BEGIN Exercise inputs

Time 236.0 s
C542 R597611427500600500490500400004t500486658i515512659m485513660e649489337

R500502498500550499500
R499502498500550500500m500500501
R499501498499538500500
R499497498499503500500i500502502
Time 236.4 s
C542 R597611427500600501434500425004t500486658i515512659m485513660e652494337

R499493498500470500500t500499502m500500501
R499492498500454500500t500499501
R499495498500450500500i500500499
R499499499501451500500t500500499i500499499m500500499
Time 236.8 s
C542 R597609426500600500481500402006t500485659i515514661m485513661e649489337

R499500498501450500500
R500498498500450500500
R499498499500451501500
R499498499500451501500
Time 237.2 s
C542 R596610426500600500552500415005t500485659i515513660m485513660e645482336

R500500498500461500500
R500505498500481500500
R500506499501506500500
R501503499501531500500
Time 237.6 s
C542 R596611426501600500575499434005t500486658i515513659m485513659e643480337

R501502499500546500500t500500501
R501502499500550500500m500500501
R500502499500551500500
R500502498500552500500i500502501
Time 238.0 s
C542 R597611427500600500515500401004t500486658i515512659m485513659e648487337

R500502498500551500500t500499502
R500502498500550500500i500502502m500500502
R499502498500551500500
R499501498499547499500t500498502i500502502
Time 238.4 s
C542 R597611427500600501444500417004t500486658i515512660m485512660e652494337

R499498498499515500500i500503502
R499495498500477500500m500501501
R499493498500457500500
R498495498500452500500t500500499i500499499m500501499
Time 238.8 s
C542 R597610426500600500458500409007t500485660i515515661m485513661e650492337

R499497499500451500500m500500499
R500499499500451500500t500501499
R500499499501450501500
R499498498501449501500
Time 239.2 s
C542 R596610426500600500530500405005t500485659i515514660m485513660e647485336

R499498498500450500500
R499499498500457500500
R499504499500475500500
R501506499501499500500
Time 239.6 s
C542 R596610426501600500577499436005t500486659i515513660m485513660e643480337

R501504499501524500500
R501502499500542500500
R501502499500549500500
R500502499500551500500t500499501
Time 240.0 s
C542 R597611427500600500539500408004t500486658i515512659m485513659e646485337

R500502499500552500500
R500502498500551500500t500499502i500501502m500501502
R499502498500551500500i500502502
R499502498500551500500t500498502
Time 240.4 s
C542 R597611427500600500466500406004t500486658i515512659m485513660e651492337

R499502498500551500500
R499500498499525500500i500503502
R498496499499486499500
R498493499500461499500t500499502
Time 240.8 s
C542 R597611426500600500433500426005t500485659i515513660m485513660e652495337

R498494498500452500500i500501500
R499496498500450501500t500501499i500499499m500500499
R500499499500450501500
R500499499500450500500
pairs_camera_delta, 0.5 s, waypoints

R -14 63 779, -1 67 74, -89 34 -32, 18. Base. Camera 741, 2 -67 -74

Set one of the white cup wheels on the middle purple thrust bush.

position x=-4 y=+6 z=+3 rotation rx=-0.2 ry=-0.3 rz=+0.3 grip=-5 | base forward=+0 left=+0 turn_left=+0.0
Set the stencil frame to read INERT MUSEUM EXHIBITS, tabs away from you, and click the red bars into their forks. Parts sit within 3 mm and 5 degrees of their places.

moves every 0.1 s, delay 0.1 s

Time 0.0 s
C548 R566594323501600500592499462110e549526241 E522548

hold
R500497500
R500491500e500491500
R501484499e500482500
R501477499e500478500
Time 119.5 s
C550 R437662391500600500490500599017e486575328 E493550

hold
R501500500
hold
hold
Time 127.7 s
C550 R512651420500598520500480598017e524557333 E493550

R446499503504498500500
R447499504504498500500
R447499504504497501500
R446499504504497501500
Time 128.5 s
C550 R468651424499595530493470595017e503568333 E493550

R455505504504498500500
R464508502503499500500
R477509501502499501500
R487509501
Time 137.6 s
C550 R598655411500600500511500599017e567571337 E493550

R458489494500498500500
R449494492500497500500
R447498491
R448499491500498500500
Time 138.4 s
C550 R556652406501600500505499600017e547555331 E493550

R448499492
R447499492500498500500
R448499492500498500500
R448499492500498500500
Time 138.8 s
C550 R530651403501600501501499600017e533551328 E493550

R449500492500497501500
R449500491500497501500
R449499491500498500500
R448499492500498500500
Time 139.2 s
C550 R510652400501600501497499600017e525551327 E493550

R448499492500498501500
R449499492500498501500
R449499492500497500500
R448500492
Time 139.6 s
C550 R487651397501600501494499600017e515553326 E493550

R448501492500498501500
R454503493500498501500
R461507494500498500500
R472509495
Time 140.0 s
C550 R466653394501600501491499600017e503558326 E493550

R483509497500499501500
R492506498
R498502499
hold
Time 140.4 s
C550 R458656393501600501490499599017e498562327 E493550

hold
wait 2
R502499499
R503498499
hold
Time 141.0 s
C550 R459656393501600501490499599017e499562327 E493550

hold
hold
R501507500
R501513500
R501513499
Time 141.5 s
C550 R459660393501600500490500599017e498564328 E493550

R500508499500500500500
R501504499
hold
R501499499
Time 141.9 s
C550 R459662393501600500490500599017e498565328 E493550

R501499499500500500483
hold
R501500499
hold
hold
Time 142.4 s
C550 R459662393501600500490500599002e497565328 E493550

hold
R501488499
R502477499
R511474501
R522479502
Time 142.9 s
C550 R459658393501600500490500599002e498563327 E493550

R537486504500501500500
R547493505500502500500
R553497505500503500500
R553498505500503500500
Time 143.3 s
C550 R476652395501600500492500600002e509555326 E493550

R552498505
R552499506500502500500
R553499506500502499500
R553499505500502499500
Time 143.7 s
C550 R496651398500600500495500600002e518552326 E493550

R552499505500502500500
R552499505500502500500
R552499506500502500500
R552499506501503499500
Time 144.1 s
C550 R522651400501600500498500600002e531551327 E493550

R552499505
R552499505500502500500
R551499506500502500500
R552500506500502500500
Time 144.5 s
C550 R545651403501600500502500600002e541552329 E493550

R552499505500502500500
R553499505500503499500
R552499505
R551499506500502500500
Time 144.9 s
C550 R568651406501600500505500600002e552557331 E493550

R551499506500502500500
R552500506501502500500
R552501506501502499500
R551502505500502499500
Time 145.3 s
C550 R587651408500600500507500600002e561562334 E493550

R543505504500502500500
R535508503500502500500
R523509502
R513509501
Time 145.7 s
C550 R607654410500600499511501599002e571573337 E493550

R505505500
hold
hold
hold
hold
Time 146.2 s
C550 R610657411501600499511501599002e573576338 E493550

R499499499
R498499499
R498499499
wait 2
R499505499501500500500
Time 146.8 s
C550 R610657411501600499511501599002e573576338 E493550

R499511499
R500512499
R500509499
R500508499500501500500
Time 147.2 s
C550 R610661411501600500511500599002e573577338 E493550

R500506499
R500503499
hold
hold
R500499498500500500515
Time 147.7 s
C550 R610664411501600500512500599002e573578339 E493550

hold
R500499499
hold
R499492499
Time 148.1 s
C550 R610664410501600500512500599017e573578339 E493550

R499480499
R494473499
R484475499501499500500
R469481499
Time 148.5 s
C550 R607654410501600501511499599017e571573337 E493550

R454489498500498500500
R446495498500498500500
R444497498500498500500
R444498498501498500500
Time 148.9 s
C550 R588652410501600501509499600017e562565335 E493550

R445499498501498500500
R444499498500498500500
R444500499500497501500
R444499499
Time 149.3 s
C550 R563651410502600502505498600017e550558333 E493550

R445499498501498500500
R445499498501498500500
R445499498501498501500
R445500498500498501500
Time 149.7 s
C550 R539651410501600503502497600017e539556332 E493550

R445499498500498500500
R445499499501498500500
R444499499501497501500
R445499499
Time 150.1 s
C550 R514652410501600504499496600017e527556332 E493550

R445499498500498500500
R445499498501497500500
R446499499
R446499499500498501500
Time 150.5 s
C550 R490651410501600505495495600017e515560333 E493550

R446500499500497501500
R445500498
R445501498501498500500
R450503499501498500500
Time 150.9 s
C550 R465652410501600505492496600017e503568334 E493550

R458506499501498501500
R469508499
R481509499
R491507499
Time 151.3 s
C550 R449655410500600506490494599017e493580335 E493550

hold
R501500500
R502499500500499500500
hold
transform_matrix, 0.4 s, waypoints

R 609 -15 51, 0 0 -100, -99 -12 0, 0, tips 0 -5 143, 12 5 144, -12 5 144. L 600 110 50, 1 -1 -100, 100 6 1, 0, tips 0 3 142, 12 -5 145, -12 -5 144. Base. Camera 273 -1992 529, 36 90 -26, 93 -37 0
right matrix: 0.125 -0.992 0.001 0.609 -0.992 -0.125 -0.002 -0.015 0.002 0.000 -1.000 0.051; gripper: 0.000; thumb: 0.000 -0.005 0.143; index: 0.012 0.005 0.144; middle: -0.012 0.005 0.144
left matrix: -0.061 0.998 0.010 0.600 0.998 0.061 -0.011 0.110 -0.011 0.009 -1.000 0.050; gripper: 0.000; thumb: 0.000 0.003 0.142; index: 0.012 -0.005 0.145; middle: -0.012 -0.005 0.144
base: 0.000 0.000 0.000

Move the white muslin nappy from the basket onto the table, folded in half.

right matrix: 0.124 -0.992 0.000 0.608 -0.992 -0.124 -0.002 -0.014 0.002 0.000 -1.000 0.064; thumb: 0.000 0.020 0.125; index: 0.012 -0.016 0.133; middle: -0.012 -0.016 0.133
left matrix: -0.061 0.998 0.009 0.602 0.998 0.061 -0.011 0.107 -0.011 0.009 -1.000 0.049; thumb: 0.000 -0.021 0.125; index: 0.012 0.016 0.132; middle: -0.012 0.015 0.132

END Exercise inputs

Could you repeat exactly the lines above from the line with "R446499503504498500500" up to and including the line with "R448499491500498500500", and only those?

R446499503504498500500
R447499504504498500500
R447499504504497501500
R446499504504497501500
Time 128.5 s
C550 R468651424499595530493470595017e503568333 E493550

R455505504504498500500
R464508502503499500500
R477509501502499501500
R487509501
Time 137.6 s
C550 R598655411500600500511500599017e567571337 E493550

R458489494500498500500
R449494492500497500500
R447498491
R448499491500498500500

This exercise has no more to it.